Anxiety led Nathan to drink. In his words, until he blacked out, lost all feeling – lost that anxiety. He started sessions with Rudy over a year ago and has maintained sobriety.

"A lot of times, it's more freeing. You can show the strength to talk about it. It kind of allows other people to open up."

"My whole philosophy is compassion without coddling. I'm not going to coddle you. I don't believe that's going to do any benefit for you. I come from a background of football and athletics. I think just getting to the root and being real honest with you, man to man, that's the best gift that I can do.. how you receive that is up to you."

"That's the first process when we talk about ego.

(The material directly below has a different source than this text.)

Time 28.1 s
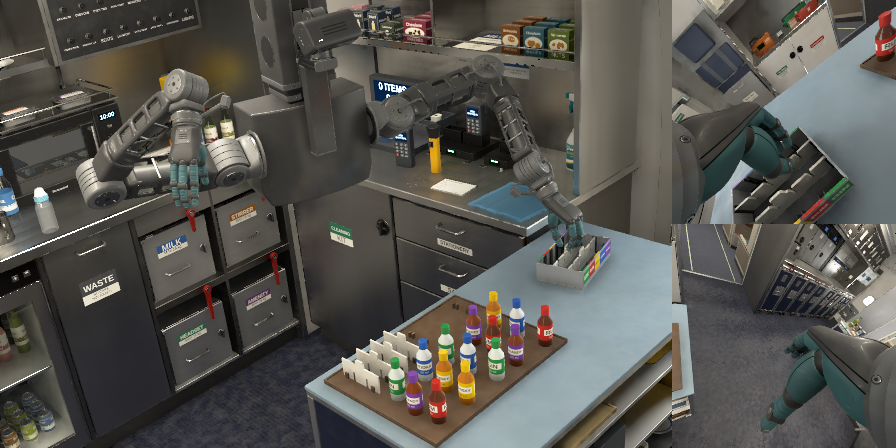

We talk about our defense mechanism."

Rudy put his ego aside and did what he had to survive, thrive, set a good example for his kids, and for other men struggling with addiction.

"I don't believe you can have sustained sobriety unless you raise the quality of life. If you build something, and you want more than that old life and that's what the book is really about, it is creating and growing both physically, professionally and personally." 

The book is seven chapters long. Three main points of the process include ego and accountability, needs and desired outcome, and leadership.

He really keeps it simple, breaking down exactly what worked for him and how.